When a customer stares at a cloud computing proposal from a channel partner he or she knows that a complete leap of faith is required. Cloud computing has a lot of momentum behind it, mainly because it drives costs out of a business’s IT infrastructure, while enabling a mobile work force to be more efficient.
But it’s also a calculated risk, hence the leap of faith, because the more data a customer puts up in the cloud the more susceptible it will be to attacks.
The seventh annual Global Information Security survey, conducted by sister publication CIO, found cloud-based business endured many interruptions. Another report from four researchers at MIT and the University of California at San Diego indicate that attackers could locate and spy on virtual machines in the cloud.
The report was conducted against Amazon’s Elastic Computer Cloud (EC2) service. The vulnerabilities found by the researchers are generic and would likely affect other cloud providers. These reports puts cloud security into question. The assumption has been that data in the cloud was relatively safe because it’s hard to know where in the cloud the data is located.
Jumping onto the cloud without a well thought-out security plan developed by a channel partner with security know-how is not the best course of action, said Marc Olesen, senior vice president and general manager, Software-as-a-Service for McAfee.
Customers are taking a hard look at in-the-cloud solutions for email security and compliance, Olesen said.
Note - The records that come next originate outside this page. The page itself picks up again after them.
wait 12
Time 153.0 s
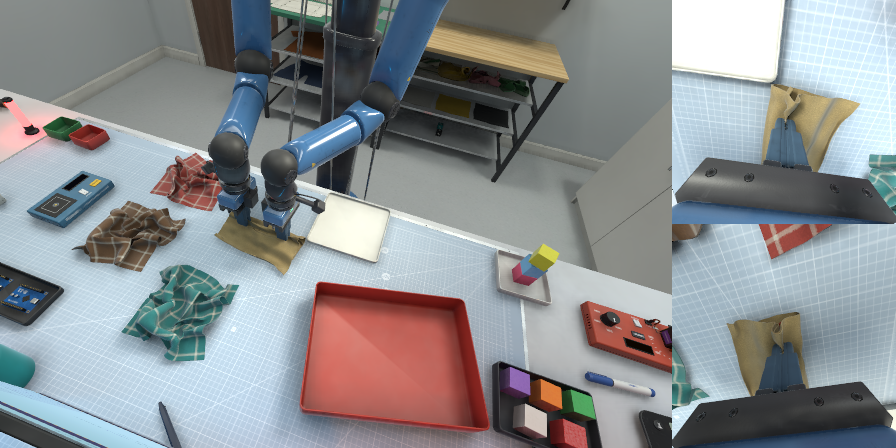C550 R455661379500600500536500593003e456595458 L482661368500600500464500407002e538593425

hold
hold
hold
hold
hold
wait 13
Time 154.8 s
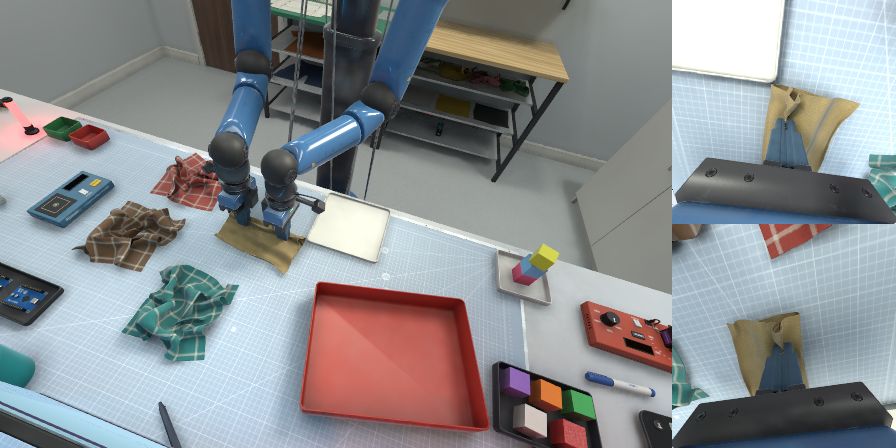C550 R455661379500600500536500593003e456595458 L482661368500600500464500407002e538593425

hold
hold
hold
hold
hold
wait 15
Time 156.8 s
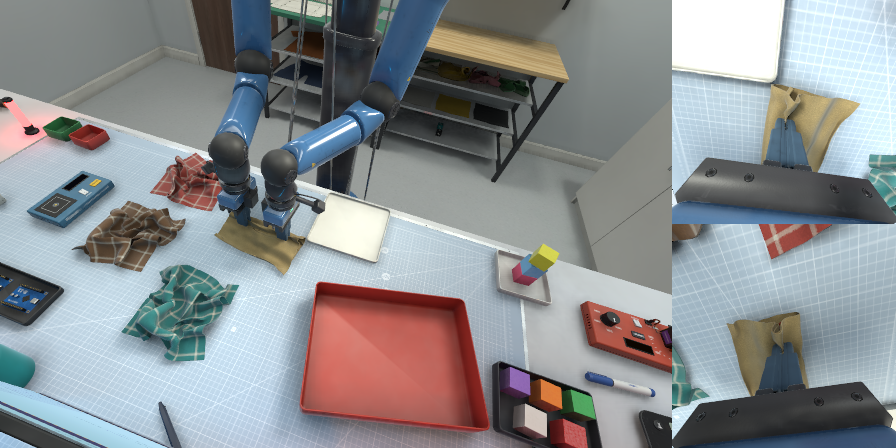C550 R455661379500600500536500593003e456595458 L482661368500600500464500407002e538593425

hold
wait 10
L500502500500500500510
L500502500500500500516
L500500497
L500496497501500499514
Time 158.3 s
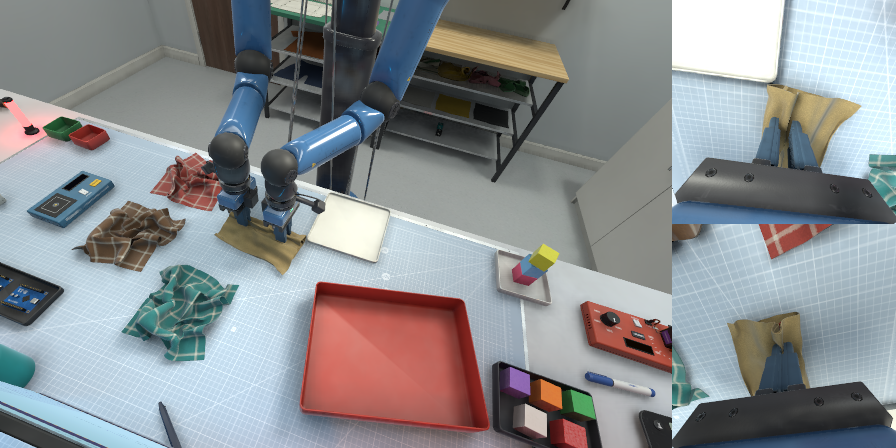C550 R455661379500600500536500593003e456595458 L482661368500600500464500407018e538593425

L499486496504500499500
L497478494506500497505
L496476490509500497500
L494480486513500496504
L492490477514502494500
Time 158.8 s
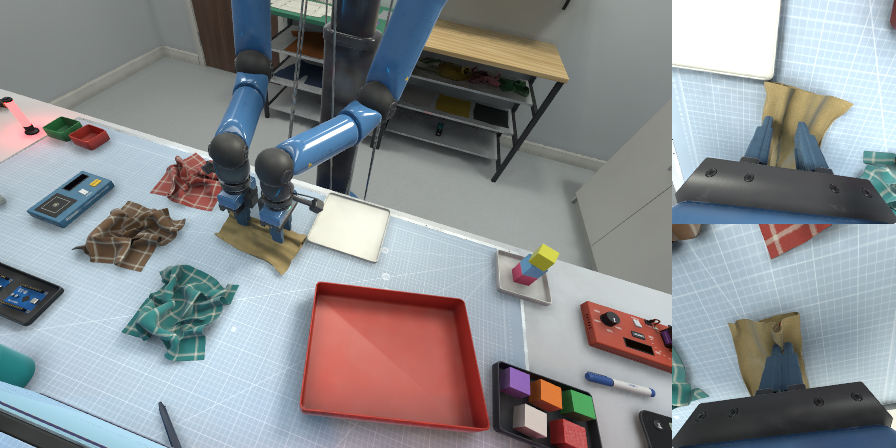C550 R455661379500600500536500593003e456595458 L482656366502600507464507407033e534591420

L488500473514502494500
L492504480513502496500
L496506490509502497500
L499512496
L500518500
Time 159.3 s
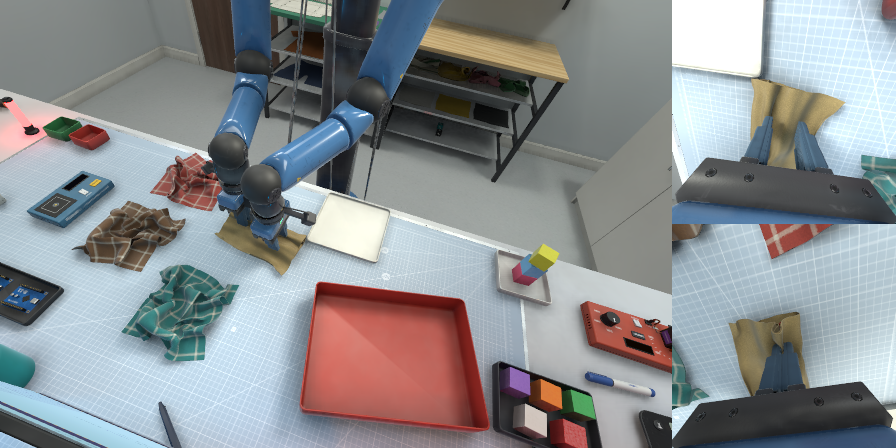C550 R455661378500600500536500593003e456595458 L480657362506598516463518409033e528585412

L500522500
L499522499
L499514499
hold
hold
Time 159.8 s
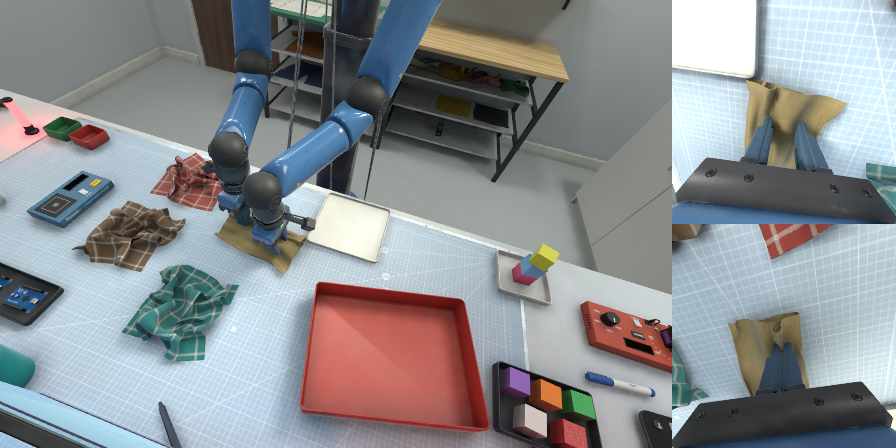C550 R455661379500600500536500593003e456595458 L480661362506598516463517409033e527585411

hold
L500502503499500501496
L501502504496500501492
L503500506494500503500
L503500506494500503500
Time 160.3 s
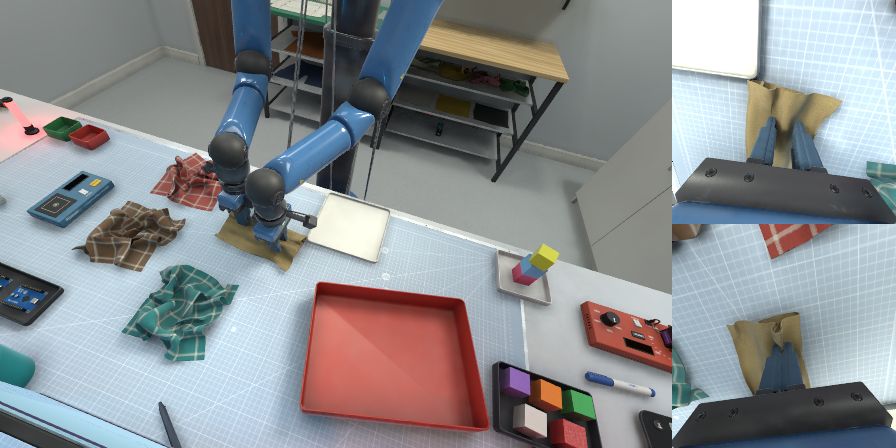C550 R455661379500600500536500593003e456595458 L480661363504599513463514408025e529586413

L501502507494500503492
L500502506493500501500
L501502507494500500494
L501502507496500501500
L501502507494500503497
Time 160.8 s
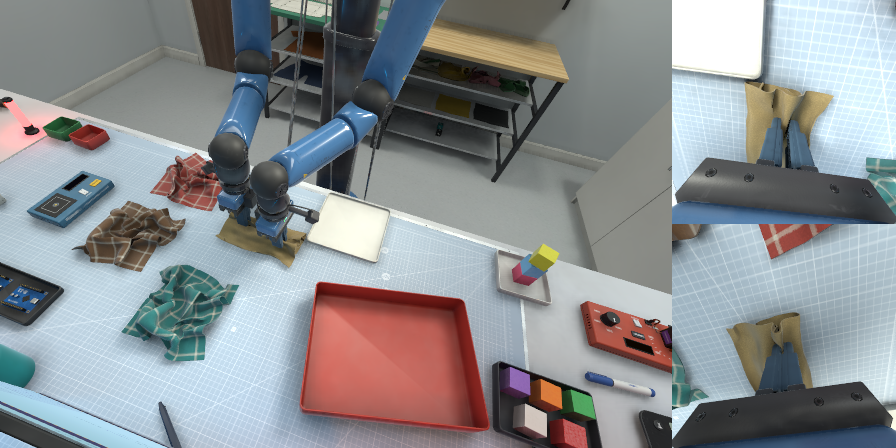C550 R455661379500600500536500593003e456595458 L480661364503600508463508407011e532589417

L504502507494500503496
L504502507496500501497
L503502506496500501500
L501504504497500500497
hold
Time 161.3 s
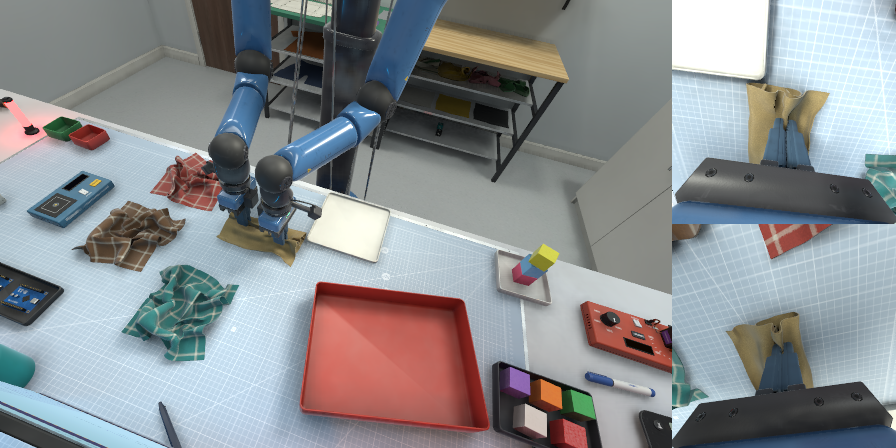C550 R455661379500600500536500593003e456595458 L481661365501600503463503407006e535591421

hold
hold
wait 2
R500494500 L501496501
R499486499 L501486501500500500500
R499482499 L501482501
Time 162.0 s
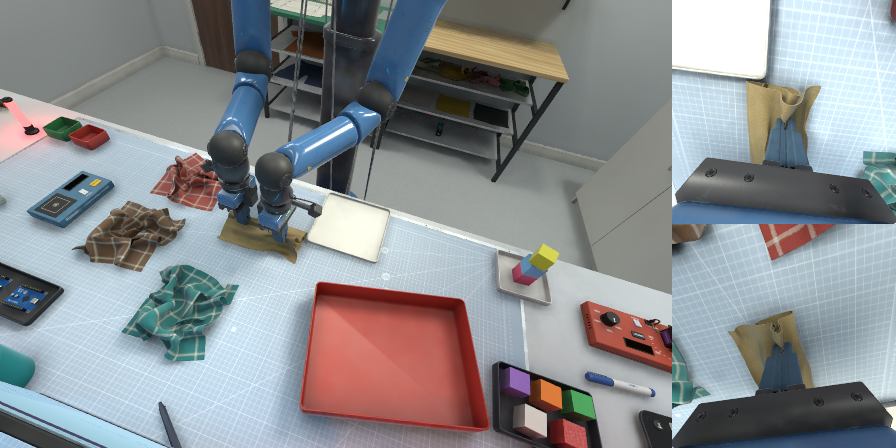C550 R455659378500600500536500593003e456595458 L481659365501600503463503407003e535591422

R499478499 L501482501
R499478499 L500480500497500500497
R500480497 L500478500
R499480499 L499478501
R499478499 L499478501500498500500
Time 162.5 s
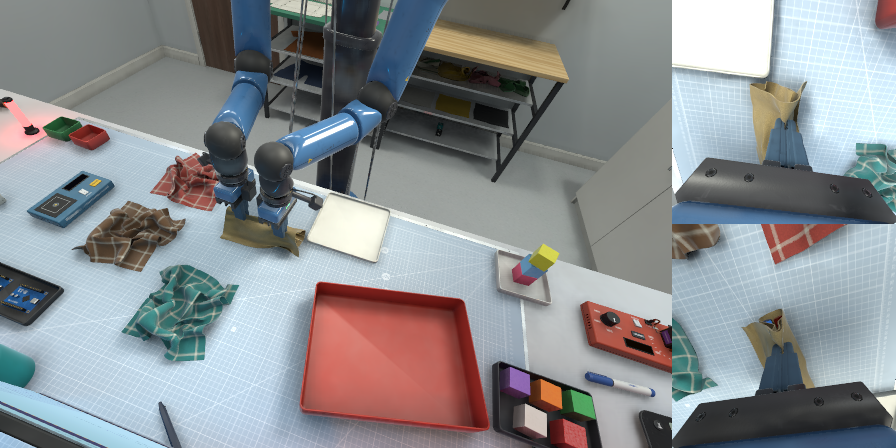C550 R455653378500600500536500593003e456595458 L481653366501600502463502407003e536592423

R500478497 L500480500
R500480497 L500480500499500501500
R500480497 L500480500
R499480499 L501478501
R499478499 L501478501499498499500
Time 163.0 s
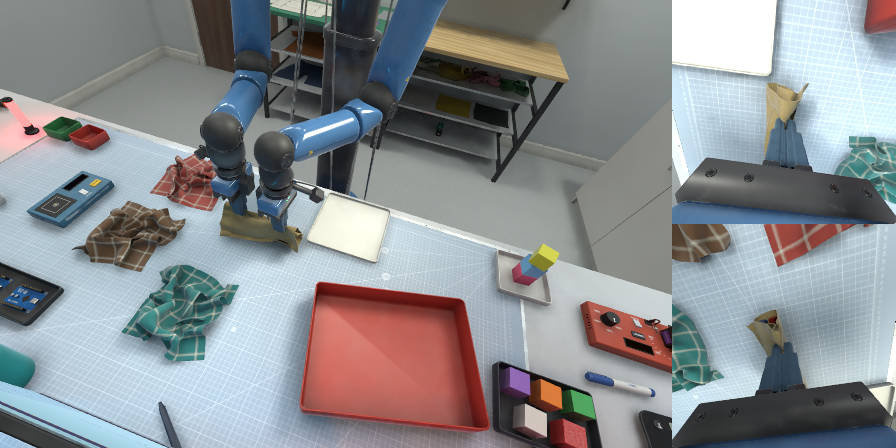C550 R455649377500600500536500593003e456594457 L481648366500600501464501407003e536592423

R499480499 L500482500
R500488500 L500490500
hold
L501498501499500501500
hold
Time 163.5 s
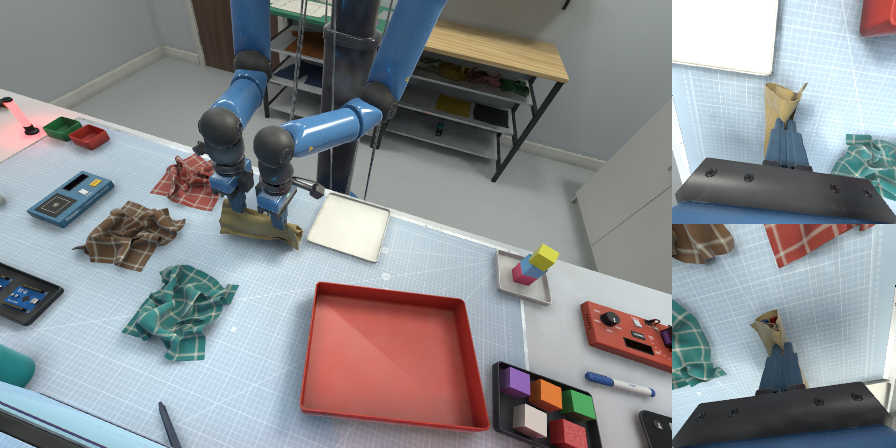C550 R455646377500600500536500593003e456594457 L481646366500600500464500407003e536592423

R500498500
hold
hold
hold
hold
“It’s that doing more with less philosophy and business leaders are being stretched and are asking their IT departments to drive competitive differentiation with less money and resources. The cloud can help them reconcile that. The cloud operates effectively and gives them cost savings and ROI. There’s no deployment time and you can take advantage of it right away,” Olesen said.
Risk and ROI
He added that with ROI comes risk in the form of securing the business. Olesen said that SaaS solutions and hybrid deployments are becoming more popular because it offers cost reduction along with ease of management and flexibility.McAfee is one vendor that is offering this hybrid solution for the cloud with a SaaS-based email filtering, continuity and archiving along with an on-premise email appliance gateway that handles the same functions along with encryption.Another vendor who offers a cloud-based hybrid solution is Finjan.
According to the San Jose, Calif.-based security player, more businesses are becoming borderless entities with employees working remotely instead of being behind a desk.
Finjan believes that these types of customers will turn to cloud-based Web security for data protection.
Selling points for the channel here are: Customers still maintain full control of their Web security and policy both on-premise and in the cloud.
And that data stays within the company’s boundaries and is not stored in the cloud for privacy and regulatory compliance reasons.
Ophir Shalitin, director of marketing for Finjan, said a natural approach to this business opportunity for the channel would be to work with managed security service providers. “Many of them want to expand their security portfolio and this is a very good fit,” Shalitin said.
Finjan has released Vital Cloud and Vital Cloud Hybrid, two Web security solutions that address the needs of enterprises as well as managed security service providers.
These two solutions use active real-time content inspected technology for malware attacks, while being integrated into Amazon’s EC2 cloud-based platform.
Shalitin said that Amazon is a key differentiator. “With Amazon we have a cost structure that is effective.
If you compare other security-as-a-service providers we are 20 per cent lower in price and more MSPs and channel partners want to work with us,” he said.
However, one of the problems may be a lack of qualified solution providers that can handle cloud security and provide it as service.Charles Var, director of communications for MxLogic, which was recently acquired by McAfee, said the channel is still evolving with the cloud.
“As the cloud and SaaS solutions accelerate it will be mandatory for them to get up to speed quickly,” Var said.
McAfee has seen this acceleration in the market place and has had several talks with managed security service providers on sourcing, leveraging other channel partners, and partnering with a vendor who has an offering that can satisfy customers.
“Partners are coming to me in desperation saying that customers are asking about security on a SaaS model and what is it, how do I sell it and can you help me demo it for me,” Var said.
Taking that leap
SaaS would be the perfect engine for cloud security, Var added, but partners are concerned about their “bread and butter” services.Var said that integration, process re-engineering, training, and advising on security policies will still be there as a revenue opportunity with services.
There is something else that might be more important, Var said, and that is the value a solution provider can bring to a customer who is about to change its internal processes. Or as they say that, leap of faith moment.